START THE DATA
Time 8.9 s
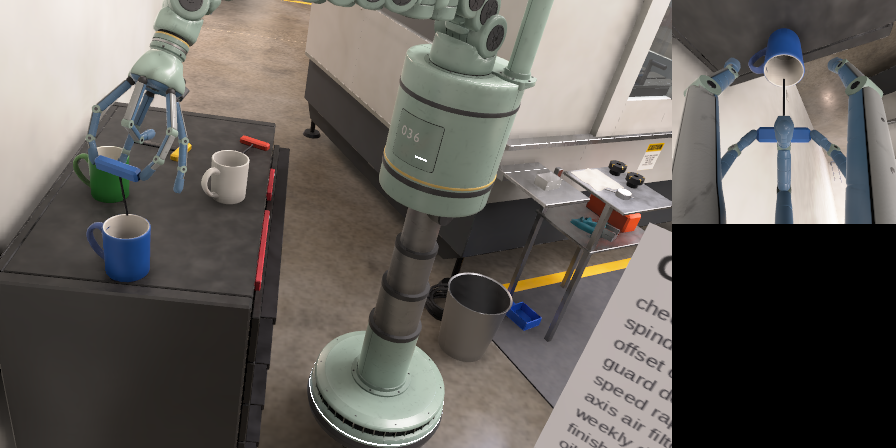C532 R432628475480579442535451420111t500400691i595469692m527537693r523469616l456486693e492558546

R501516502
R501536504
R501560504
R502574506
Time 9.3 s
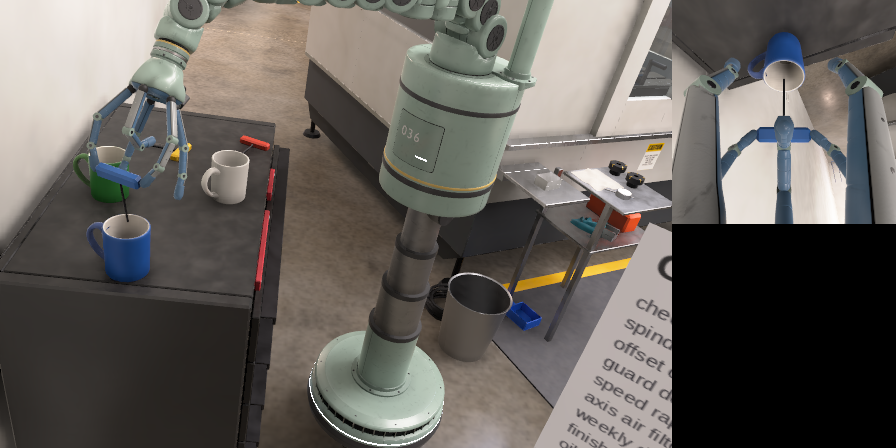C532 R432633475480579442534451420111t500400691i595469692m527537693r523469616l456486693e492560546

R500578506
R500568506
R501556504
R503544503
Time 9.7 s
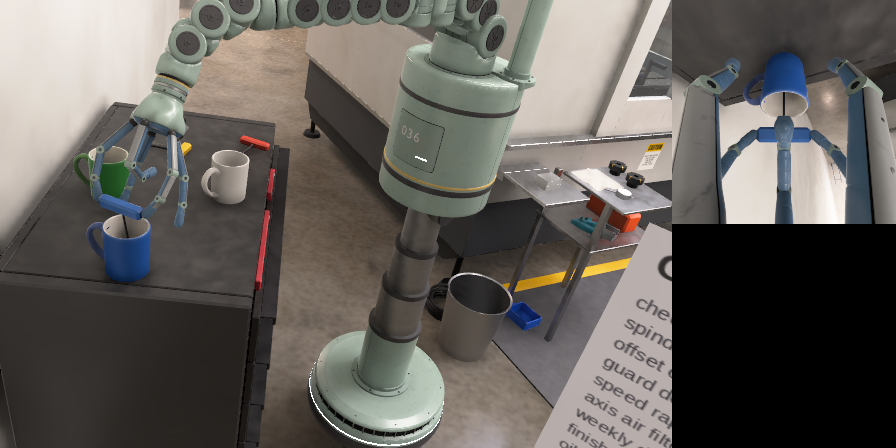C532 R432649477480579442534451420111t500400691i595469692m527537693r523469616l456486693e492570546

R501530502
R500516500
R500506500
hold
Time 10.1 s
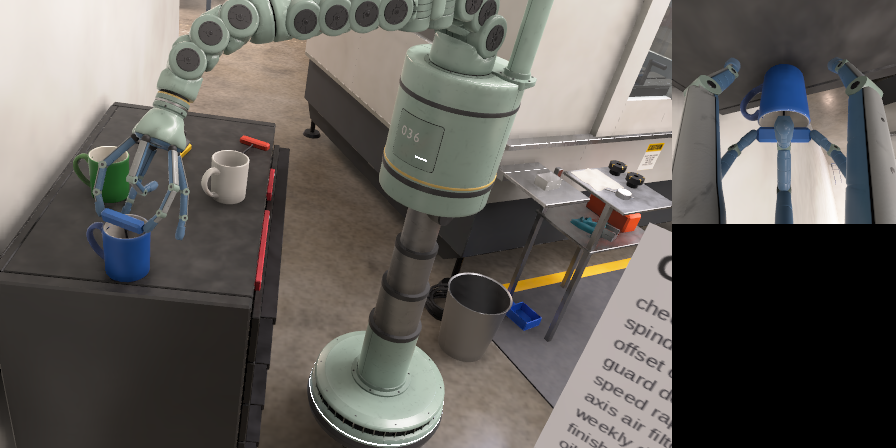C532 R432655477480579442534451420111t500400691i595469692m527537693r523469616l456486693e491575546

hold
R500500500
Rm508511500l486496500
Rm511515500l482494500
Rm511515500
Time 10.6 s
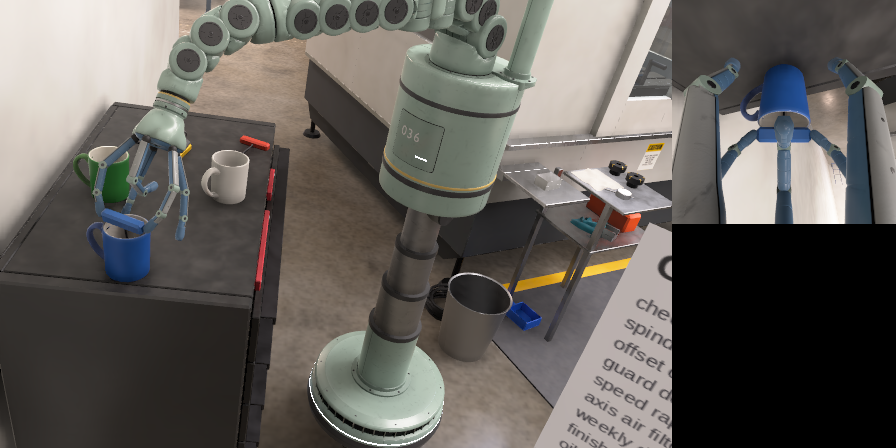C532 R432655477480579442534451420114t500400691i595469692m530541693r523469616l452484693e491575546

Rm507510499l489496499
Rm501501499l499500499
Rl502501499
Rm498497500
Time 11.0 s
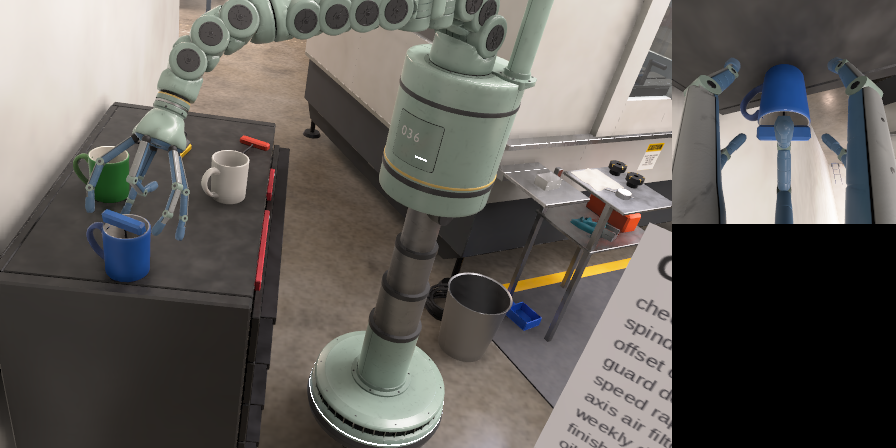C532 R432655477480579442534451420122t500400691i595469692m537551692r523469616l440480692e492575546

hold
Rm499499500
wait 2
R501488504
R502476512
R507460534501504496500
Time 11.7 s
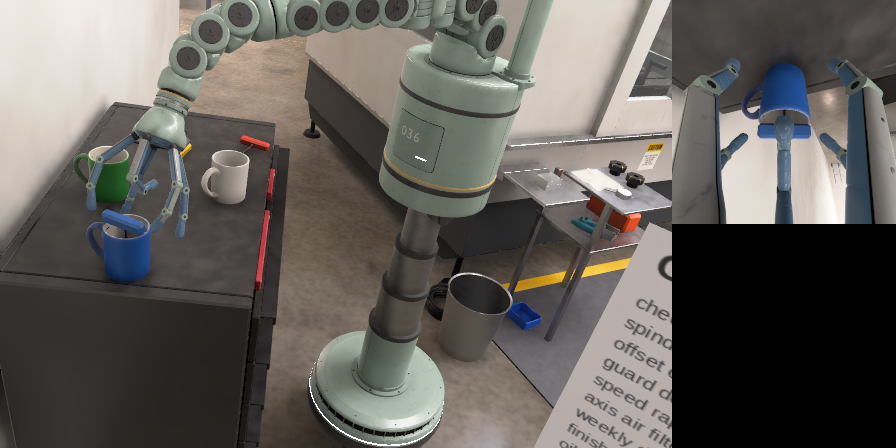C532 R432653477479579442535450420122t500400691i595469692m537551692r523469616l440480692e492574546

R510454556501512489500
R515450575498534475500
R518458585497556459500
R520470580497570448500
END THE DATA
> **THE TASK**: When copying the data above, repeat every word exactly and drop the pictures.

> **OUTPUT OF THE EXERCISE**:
Time 8.9 s
C532 R432628475480579442535451420111t500400691i595469692m527537693r523469616l456486693e492558546

R501516502
R501536504
R501560504
R502574506
Time 9.3 s
C532 R432633475480579442534451420111t500400691i595469692m527537693r523469616l456486693e492560546

R500578506
R500568506
R501556504
R503544503
Time 9.7 s
C532 R432649477480579442534451420111t500400691i595469692m527537693r523469616l456486693e492570546

R501530502
R500516500
R500506500
hold
Time 10.1 s
C532 R432655477480579442534451420111t500400691i595469692m527537693r523469616l456486693e491575546

hold
R500500500
Rm508511500l486496500
Rm511515500l482494500
Rm511515500
Time 10.6 s
C532 R432655477480579442534451420114t500400691i595469692m530541693r523469616l452484693e491575546

Rm507510499l489496499
Rm501501499l499500499
Rl502501499
Rm498497500
Time 11.0 s
C532 R432655477480579442534451420122t500400691i595469692m537551692r523469616l440480692e492575546

hold
Rm499499500
wait 2
R501488504
R502476512
R507460534501504496500
Time 11.7 s
C532 R432653477479579442535450420122t500400691i595469692m537551692r523469616l440480692e492574546

R510454556501512489500
R515450575498534475500
R518458585497556459500
R520470580497570448500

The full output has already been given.